Hah! The documentation is just plain wrong. It's been a while, but I
have a vague recollection of writing this documentation before changing
the implementation of index-pack to allow this. Clearly, I forgot to go
back to update the broken documentation.

Hilariously, there is even a test in t5325 that demonstrates this
working! 'git index-pack --rev-index -o other.idx' writes both
'other.idx' and 'other.rev'. That was easy :-).

> I admit to finding the use of opts.flags versus the rev_index option a
> bit confusing. It seems like they are doing roughly the same thing, but
> influenced by different sources. It seems like we should be able to have
> a single local variable (then that goes on to set opts.flags for any
> sub-functions we call). Or maybe two, if we need to distinguish config
> versus command-line, but then they should have clear names
> (rev_index_config and rev_index_cmdline or something).

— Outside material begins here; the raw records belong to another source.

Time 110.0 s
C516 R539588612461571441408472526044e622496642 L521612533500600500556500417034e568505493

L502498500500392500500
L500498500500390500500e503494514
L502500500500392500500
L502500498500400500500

Yeah, I know. It's because we already pass a pointer to a struct
pack_idx_option to git_index_pack_config(), so in effect the 'flags' on
that struct *is* rev_index_config.

It's a little ugly, I agree, but I'm skeptical that the effort to clean
it up is worth it, mostly because the pack_idx_option struct probably
shouldn't be part of the index-pack builtin in the first place.

> As an aside, looking at derive_filename(), it seems a bit weird that one
> argument has a dot in the suffix and the other does not. I guess you are
> following the convention from write_special_file(), which omits it in
> the newly-added suffix. But it is slightly awkward to omit it for the
> old suffix in derive_filename(), because we want to strip_suffix() it
> all at once.

> Probably not that big a deal, but if anybody feels strongly, then
> derive_filename() could do:
>
>   if (!strip_suffix(pack_name, strip, &len) ||
>       !len || pack_name[len] != '.')
> 	die("does not end in .%s", strip);

That does make the callers look nicer, but it needs an extra two things:

diff --git a/builtin/index-pack.c b/builtin/index-pack.c
index ef2874a8e6..c758f3b8e9 100644
--- a/builtin/index-pack.c
+++ b/builtin/index-pack.c
@@ -1441,11 +1441,10 @@ static const char *derive_filename(const char *pack_name, const char *strip,
 {
        size_t len;
        if (!strip_suffix(pack_name, strip, &len) || !len ||
-           pack_name[len] != '.')
+           pack_name[len - 1] != '.')
                die(_("packfile name '%s' does not end with '.%s'"),
                    pack_name, strip);
        strbuf_add(buf, pack_name, len);
-       strbuf_addch(buf, '.');
        strbuf_addstr(buf, suffix);
        return buf->buf;
 }

And then it does what you are looking for. I'll pull that change out
with your Suggested-by as a preparatory commit right before this one.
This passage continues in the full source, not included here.